Buffer

Allergies In Dogs – What Are The Symptoms And Treatments?

Elvis Elvis

Ahhhhh…chooooo God Bless You Fido

Poor Fido’s eyes are running and he can’t seem to stop itching. Allergies in dogs are as common as they are for humans. There are five known types of allergies that dogs are susceptible to:

  • Contact dermatitis
  • Flea allergies
  • Food allergies
  • Bacterial allergies
  • Inhalant allergies

These allergies can be hereditary or acquired. The most common allergen to dogs is the inhalant type. The same types of inhalants that affect humans also affect dogs. They are:

  • Tree pollens
  • Grass pollens
  • Weed pollens
  • Mold
  • Mildew

Allergies In Dogs   What Are The Symptoms And Treatments?

As humans when we inhale an allergen we have symptoms of coughing, sneezing, a running nose, and watery eyes. Dogs can experience these symptoms too, however they will also itch, and itch, and itch. Some times they get to the point where they will chew and lick their body enough to cause hair loss and inflamed areas of the skin.

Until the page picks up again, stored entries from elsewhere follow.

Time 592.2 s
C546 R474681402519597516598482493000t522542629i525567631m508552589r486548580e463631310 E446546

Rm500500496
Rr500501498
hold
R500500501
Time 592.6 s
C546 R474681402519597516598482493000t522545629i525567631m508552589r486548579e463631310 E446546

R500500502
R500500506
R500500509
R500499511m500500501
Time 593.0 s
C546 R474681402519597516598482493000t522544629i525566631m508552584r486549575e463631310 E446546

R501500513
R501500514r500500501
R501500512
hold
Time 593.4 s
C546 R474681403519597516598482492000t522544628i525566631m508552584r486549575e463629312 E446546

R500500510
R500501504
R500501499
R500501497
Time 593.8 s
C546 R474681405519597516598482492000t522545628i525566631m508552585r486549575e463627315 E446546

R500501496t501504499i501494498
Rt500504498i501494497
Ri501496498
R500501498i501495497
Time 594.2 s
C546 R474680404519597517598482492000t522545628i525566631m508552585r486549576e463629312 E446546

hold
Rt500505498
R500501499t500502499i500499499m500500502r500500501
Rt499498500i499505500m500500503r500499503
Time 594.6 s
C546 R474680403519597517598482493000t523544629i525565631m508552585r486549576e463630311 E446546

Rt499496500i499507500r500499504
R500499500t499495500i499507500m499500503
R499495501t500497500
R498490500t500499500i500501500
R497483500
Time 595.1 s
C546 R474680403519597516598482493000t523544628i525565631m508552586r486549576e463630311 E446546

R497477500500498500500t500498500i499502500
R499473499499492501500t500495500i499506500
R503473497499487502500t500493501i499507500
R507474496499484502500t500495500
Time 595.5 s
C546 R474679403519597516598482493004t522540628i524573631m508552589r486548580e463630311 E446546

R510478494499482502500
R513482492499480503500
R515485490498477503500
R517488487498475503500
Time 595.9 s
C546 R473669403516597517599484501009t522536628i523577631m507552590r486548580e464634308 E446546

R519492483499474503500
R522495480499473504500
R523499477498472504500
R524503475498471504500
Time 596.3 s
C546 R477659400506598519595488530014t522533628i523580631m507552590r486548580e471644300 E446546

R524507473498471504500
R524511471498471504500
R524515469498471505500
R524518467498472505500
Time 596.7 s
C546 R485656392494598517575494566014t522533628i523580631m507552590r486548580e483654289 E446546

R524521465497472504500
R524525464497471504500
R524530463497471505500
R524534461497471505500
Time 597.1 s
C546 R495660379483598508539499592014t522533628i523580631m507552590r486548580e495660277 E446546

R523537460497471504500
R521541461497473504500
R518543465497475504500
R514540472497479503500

Treating an inhalant allergy with natural holistic therapies can often be an effective way to control the allergy. Omega fatty acids (fish oils), gamma linoleic acid(omega-6 essential fatty acid found primarily in vegetable oils), vitamin A, and E along with natural anti-inflammatorys such as quercetin (a yellow crystalline pigment occurring usually in the form of glycosides in various plants) and bioflavanoids (a vitamin that maintains the resistance of cell and capillary walls to permeation) can usually control symptoms.

Dogs with just seasonal inhalant allergies should be put on a year-round fatty acid supplement program. A year round treatment will help manage the symptoms before they become severe, which is usually in the spring and fall.